Siebel would have long gone, but Oracle has saved it. Previously major implementations of Siebel were in US and Europe, now it has gained market in Asia and Middle East, due to strong presence of Oracle.
I’ve found an organisation called Servage who apparently have a groundbreaking service. It’s always hard to tell whether something is going to take off, especially with so much hype but the landing page looks cool! http://www.servage.com/. Have checked out their Twitter page (twitter.com/totalcloud)but seems they are waiting for the launch before tweeting their own news…..
I have a requirement please suggest CRM and expected cost.
1. Telecommunication implementation which has 30+ million active subscribers.
2. Offers Mobile (Primary) + Landline, GPRS, GSM, Broadband and other.
3. Every Technical Element in Physical network is managed by Order Management in CRM.
4. Billing System is integrated with CRM in Real time.

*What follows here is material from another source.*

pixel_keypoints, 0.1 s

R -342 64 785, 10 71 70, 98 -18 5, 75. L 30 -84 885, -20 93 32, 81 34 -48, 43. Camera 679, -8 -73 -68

5. Product Catalogue managed in CRM has 1000+ product combinations possible.
6. 75 k expected daily Orders
7. 1500 Customer care users with CTI integrated CRM at any instant of the day
8. CRM Database space is 8 Tera
9. Sales + Service + Marketing and Business Analytics working on same data. Data warehouse also contains network usage data (SMS/users, Calls in particular night)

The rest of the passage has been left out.